К этой же группе относят и нуклеотидные ингибиторы фермента обратной транскриптазы ВИЧ – монофосфанаты нуклеозидных ингибиторов (НтИОТ):

  • аналоги тимидина – фосфазид (Никавир);
  • аналоги аденина – тенофовира дизопроксил фумарат*.

Вторая группа включает ненуклеозидные ингибиторы обратной транскриптазы ВИЧ (ННИОТ). Эти препараты встраиваются в активный центр фермента вируса и, таким образом, блокируют дальнейшее построение РНК ВИЧ. В арсенале врачей имеются три представителя этой группы: невирапин (Вирамун), ифавиренц (Стокрин, Сустива) и делавердин*.

Третью группу составляют ингибиторы протеазы ВИЧ (ИП), которые блокируют активный центр протеазы вируса и нарушают формирование вирусных белков: саквинавир (в твердых капсулах [HGC] – Инвираза; в мягких капсулах [SGC] – Фортоваза), индинавир (Криксиван), ритонавир (Хорвир), нелфинавир (Вирасепт), ампренавир (Агенераза) и атазанавир*. К этой же группе относится первый комбинированный препарат, включающий лопинавир и ритонавир (Калетра).

Четвертая группа представлена ингибитором фузии (процесс подтягивания вирусной частицы к лимфоциту) инфувиртидом*.

Первый АРП – азидотимидин (зидовудин) используется с 1987 г., вначале в качестве монотерапии, а с 1992 г. – в виде двойной терапии вместе с другими НИОТ [3].

Высокоактивная антиретровирусная комбинированная терапия (ВААРТ), включающая 3 и большее количество лекарственных средств, была введена в медицинскую практику в конце 1995 г., когда появился первый препарат из группы ИП – саквинавир. Лишь ВААРТ дает возможность полностью подавить репликацию ВИЧ и снизить уровень его РНК в крови до неопределяемого уровня у абсолютного большинства пациентов.

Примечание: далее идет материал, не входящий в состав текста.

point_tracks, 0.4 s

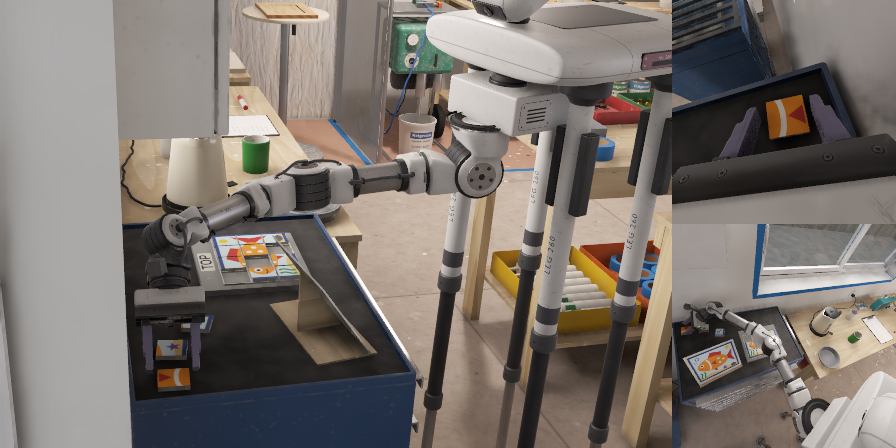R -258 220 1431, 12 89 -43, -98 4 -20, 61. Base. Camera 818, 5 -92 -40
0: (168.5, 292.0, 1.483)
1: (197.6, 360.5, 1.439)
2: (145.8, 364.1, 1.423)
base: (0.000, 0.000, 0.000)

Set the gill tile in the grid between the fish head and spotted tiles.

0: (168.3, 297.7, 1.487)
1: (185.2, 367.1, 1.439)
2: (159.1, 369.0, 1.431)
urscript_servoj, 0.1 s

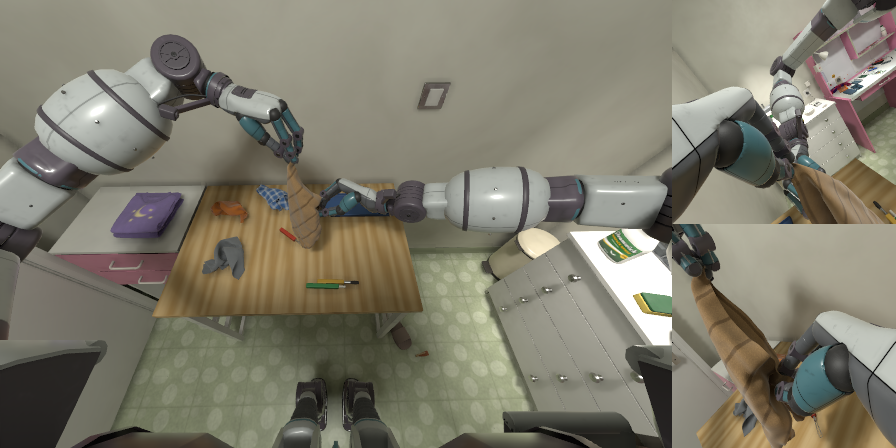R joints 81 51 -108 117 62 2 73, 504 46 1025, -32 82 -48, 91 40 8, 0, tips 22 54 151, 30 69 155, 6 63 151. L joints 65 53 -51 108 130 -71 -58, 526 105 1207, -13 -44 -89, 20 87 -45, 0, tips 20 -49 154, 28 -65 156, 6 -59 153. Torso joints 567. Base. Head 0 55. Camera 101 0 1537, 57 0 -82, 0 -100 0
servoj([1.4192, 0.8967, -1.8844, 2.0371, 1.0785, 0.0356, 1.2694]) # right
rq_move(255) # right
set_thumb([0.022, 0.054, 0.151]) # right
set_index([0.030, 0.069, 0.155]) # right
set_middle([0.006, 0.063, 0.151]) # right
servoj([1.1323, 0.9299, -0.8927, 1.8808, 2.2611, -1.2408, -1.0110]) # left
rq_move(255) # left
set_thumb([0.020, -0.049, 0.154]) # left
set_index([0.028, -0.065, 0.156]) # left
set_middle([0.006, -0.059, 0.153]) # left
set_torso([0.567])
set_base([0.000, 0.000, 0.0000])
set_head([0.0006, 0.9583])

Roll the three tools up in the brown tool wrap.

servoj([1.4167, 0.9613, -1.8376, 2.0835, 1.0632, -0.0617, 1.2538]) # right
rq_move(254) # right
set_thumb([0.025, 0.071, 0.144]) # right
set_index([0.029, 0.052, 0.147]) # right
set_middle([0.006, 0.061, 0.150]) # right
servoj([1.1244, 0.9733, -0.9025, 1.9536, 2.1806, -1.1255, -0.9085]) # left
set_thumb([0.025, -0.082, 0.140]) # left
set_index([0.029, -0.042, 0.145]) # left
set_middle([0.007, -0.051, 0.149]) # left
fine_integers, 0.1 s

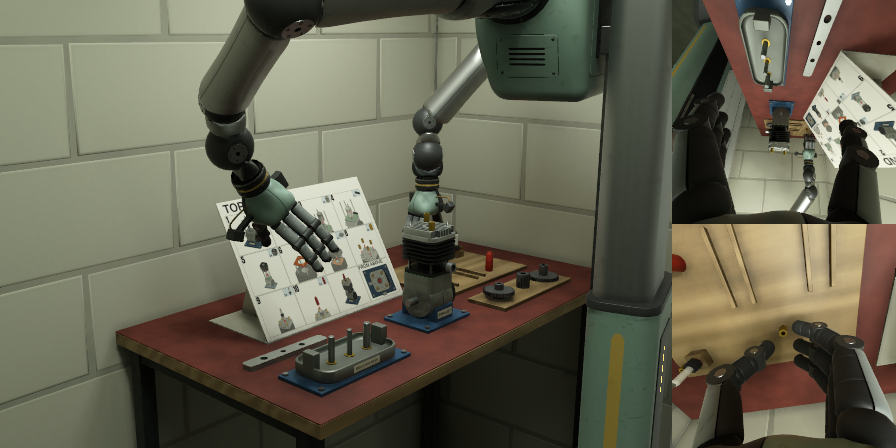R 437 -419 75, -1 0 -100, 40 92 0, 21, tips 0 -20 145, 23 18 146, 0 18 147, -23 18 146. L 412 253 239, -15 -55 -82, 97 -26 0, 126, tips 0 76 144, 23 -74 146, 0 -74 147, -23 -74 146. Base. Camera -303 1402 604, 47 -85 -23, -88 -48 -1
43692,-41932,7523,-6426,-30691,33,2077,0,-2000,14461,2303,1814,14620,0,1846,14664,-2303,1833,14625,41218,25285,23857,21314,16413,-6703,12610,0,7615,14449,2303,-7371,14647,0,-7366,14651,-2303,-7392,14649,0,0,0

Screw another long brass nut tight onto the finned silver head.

Одновременное назначение двух НИОТ в сочетании либо с ИП (например, саквинавир или нелфинавир), либо с ННИОТ (невирапин или ифавиренц) позволяет воздействовать на разные этапы жизненного цикла вируса и в значительной степени снижает его жизнеспособность. В Западной Европе и Северной Америке трехкомпонентную антиретровирусную терапию к 1999 г. получало около 85% больных СПИДом, в результате чего, начиная с 1995 г., смертность от этого заболевания уменьшилась приблизительно в 7-8 раз. Если раньше из каждых 100 больных СПИДом за год умирало 33-34 человека, то сейчас – лишь 3-5 [4]. Это доказало высокую эффективность терапии и не только существенно продлило жизнь пациентов, но и сохранило приемлемое ее качество за счет поддержания иммунной системы на уровне, препятствующем возникновению инфекций и онкологических заболеваний, которые, как правило, становятся непосредственной причиной смерти.

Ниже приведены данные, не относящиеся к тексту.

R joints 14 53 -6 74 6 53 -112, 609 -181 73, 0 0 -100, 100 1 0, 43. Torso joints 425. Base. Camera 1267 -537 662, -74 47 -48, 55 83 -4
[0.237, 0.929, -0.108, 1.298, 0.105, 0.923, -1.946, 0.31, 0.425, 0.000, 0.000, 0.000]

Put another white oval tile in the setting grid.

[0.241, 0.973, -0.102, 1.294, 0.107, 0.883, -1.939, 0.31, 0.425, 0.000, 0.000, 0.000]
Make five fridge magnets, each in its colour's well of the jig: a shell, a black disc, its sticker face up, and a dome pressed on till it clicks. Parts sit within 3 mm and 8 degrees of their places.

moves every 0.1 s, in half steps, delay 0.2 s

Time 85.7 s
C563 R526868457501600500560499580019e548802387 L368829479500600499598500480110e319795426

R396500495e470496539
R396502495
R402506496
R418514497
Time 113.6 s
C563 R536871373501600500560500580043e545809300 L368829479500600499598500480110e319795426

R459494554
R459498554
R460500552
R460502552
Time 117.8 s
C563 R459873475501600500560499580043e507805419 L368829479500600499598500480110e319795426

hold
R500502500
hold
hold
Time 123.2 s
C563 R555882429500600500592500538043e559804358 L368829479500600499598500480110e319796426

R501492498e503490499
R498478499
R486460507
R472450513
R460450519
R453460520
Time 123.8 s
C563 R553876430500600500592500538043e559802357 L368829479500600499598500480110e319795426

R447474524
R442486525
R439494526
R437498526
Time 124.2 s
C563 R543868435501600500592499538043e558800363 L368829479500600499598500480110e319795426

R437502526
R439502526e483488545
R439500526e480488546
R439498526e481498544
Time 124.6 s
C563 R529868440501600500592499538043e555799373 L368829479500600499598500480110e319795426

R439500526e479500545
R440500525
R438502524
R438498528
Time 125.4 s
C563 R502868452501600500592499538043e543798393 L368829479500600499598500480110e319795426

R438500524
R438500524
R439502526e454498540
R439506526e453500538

Показания для назначения ВААРТ пересматриваются специалистами в области ВИЧ-инфекции ежегодно. В настоящее время существует несколько рекомендаций по данному вопросу. 14 июля 2003 г. была принята новая редакция рекомендаций Министерства здравоохранения США по терапии ВИЧ-инфекции у взрослых и подростков (табл. 1) [5]. В феврале 2003 г. были опубликованы рекомендации ВОЗ по терапии ВИЧ-инфекции, в значительной степени ориентированные на страны с развивающейся экономикой (табл. 2) [7].

В 2001 г. Федеральным научно-методическим центром МЗ России по профилактике и борьбе со СПИД были разработаны рекомендации по началу антиретровирусной терапии. В 2003 г. в них были внесены некоторые изменения (табл. 3) [1,8].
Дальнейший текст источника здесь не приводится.